Chantal Jaquet, Sub specie æternitatis - Étude des concepts de temps, durée et éternité chez Spinoza, Classiques Garnier, 2016, lu par Eric Delassus

Quels sont les rapports entre la durée et l’éternité dans la pensée spinoziste ? Le livre de Chantal Jaquet, Sub Sub specie aeternitatisspecie æternitatis – Étude des concepts de temps, durée et éternité chez Spinoza, répond à cette question en montrant et en démontrant comment l’esprit peut concevoir l’existence actuelle des choses de manière spatio-temporelle selon la durée et sub specie æternitatis. La traduction de cette expression est cependant difficile et pose le problème de savoir comment les modes finis peuvent partager l’éternité avec Dieu qui existe nécessairement alors qu’eux ne jouissent que d’une nécessité d’exister. La question de l’articulation entre durée et éternité est donc abordée ici comme une porte d’entrée pour mieux comprendre le rapport entre la substance et ses modes.

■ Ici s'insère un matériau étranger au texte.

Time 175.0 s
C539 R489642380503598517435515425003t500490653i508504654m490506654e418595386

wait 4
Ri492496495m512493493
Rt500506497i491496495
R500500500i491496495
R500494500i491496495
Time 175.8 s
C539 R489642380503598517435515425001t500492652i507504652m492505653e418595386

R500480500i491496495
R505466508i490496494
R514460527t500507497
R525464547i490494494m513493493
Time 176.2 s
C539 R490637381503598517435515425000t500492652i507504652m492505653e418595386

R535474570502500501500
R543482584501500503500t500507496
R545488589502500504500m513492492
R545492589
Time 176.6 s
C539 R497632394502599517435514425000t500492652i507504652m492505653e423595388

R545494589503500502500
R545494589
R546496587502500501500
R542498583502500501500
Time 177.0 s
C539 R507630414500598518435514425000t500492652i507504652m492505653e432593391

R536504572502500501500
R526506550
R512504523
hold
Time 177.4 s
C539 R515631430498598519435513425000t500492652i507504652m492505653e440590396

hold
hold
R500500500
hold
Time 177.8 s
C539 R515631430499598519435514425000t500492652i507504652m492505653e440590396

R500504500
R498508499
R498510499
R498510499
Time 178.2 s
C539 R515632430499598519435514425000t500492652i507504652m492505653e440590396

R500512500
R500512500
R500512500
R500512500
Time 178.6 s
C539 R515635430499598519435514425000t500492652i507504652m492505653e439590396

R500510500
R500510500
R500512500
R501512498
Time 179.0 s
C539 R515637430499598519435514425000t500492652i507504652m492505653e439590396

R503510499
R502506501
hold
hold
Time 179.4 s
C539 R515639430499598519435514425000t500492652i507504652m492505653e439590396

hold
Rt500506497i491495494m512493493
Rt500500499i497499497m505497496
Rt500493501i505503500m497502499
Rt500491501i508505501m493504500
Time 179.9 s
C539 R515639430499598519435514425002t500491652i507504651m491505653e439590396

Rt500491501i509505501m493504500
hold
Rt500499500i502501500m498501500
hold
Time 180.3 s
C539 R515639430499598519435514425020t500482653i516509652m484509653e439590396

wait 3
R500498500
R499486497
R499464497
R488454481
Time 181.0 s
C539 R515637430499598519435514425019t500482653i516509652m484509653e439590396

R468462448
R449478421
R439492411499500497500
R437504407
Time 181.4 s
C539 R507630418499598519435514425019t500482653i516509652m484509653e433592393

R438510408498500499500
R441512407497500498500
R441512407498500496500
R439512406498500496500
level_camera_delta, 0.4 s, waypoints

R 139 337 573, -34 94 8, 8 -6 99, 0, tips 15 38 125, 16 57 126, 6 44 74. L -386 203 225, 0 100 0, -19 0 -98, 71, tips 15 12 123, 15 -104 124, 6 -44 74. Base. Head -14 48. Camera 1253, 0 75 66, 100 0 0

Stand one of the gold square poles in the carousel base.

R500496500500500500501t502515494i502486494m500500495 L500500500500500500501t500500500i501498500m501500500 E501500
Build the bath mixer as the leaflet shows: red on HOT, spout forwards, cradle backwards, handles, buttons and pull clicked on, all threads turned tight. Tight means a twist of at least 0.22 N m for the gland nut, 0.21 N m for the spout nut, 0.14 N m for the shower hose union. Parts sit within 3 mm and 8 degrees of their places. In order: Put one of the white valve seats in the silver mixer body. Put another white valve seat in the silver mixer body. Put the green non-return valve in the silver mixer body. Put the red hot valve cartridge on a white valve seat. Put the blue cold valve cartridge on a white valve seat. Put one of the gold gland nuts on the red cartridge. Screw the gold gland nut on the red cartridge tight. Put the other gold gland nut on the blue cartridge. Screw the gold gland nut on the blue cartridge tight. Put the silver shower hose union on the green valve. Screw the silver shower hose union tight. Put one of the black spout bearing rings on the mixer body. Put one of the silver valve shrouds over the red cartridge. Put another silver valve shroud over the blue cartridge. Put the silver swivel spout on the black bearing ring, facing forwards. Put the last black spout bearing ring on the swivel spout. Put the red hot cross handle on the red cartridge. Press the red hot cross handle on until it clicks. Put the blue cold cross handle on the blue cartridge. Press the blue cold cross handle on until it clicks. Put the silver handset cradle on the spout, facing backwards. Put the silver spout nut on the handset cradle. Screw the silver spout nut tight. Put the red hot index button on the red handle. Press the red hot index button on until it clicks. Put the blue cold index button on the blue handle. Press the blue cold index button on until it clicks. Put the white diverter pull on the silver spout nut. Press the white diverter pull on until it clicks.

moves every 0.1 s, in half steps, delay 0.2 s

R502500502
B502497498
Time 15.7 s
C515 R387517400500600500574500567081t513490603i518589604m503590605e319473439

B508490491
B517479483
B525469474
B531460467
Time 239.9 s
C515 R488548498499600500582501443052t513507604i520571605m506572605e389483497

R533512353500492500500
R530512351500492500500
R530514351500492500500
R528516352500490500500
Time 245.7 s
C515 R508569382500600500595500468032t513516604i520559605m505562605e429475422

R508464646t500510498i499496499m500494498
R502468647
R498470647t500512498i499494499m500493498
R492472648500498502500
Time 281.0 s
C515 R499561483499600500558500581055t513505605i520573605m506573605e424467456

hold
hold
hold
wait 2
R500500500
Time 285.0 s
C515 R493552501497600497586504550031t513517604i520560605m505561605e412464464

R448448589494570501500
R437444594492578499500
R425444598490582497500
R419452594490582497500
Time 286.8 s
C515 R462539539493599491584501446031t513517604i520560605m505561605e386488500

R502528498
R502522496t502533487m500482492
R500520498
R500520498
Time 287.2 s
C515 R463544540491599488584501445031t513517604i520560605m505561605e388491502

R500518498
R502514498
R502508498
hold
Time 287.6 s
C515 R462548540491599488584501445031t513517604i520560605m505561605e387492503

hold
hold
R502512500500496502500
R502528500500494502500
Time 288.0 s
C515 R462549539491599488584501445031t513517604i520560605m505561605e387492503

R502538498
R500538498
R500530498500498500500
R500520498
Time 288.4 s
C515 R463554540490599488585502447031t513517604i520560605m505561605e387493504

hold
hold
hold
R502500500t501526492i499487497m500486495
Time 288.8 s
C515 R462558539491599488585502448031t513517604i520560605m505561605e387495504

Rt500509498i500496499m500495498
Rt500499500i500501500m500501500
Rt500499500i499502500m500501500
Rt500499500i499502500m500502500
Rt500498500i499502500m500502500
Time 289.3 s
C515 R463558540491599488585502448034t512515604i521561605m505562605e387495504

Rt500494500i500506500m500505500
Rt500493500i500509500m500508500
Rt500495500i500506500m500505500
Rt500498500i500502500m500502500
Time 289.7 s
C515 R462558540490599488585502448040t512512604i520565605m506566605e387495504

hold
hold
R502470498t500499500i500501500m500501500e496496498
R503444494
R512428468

Cette question n’est pas sans incidences sur le plan éthique puisqu’elle permet de mieux comprendre le rapport entre les lois éternelles et les enseignements temporaires de la religion, ainsi que la nature du lien entre la joie, qui s’inscrit dans la durée en tant que passage d’une perfection moindre à une perfection plus grande, et la béatitude qui est la perfection même et provient de l’accès à l’éternité par la puissance de l’entendement.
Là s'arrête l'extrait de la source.